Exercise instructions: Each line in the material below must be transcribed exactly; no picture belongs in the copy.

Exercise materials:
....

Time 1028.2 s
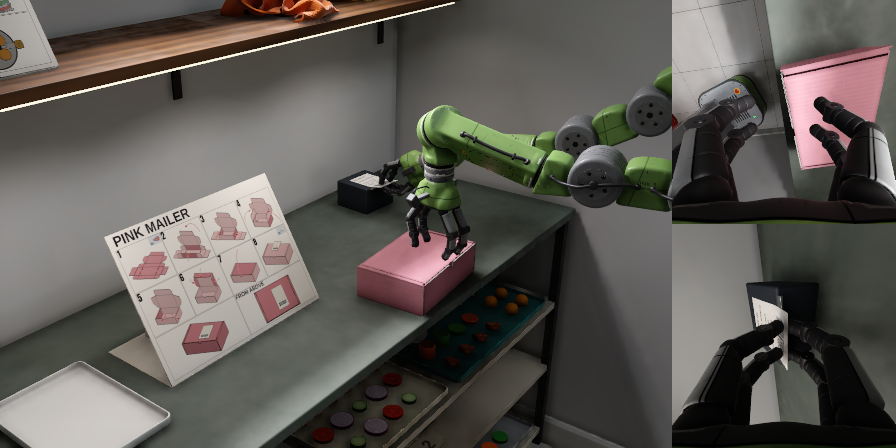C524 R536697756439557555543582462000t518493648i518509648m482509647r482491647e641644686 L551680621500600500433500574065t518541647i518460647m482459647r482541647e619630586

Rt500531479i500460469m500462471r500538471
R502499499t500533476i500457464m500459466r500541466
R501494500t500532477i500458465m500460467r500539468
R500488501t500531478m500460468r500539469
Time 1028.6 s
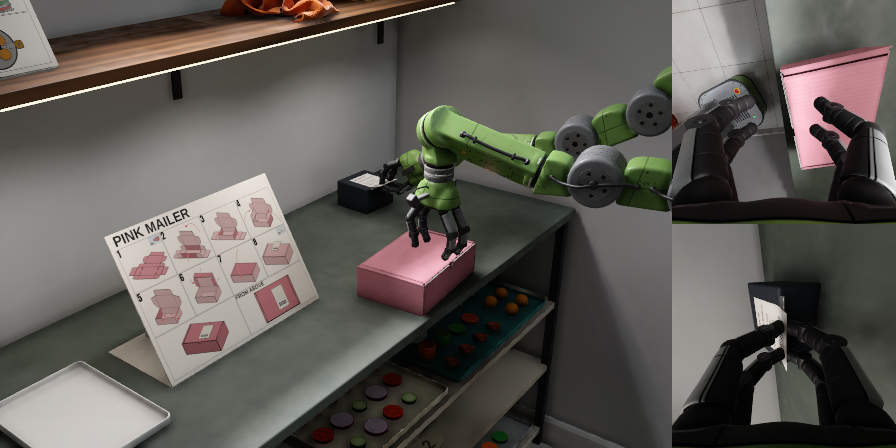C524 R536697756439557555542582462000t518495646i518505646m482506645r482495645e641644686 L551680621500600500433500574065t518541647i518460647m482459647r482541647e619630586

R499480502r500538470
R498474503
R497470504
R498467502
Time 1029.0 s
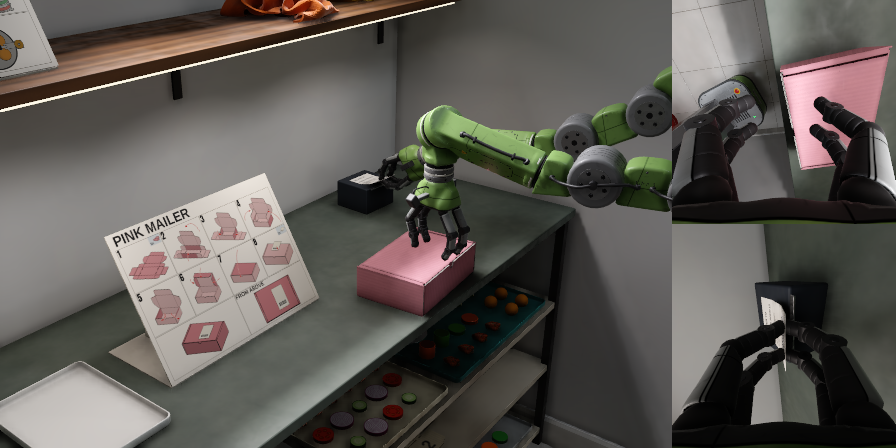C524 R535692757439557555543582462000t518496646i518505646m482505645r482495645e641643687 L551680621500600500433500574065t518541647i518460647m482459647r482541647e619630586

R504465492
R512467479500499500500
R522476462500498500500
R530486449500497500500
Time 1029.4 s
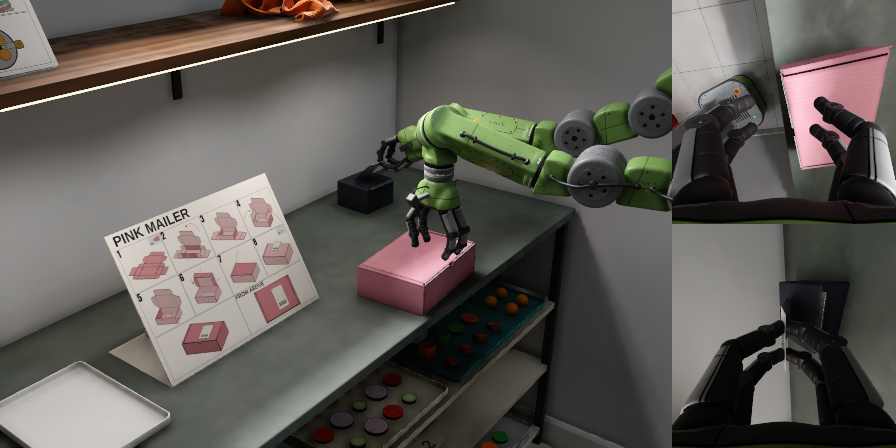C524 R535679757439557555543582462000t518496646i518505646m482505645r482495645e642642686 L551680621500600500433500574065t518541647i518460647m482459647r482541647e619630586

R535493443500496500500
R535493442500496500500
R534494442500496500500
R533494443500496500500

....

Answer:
Time 1028.2 s
C524 R536697756439557555543582462000t518493648i518509648m482509647r482491647e641644686 L551680621500600500433500574065t518541647i518460647m482459647r482541647e619630586

Rt500531479i500460469m500462471r500538471
R502499499t500533476i500457464m500459466r500541466
R501494500t500532477i500458465m500460467r500539468
R500488501t500531478m500460468r500539469
Time 1028.6 s
C524 R536697756439557555542582462000t518495646i518505646m482506645r482495645e641644686 L551680621500600500433500574065t518541647i518460647m482459647r482541647e619630586

R499480502r500538470
R498474503
R497470504
R498467502
Time 1029.0 s
C524 R535692757439557555543582462000t518496646i518505646m482505645r482495645e641643687 L551680621500600500433500574065t518541647i518460647m482459647r482541647e619630586

R504465492
R512467479500499500500
R522476462500498500500
R530486449500497500500
Time 1029.4 s
C524 R535679757439557555543582462000t518496646i518505646m482505645r482495645e642642686 L551680621500600500433500574065t518541647i518460647m482459647r482541647e619630586

R535493443500496500500
R535493442500496500500
R534494442500496500500
R533494443500496500500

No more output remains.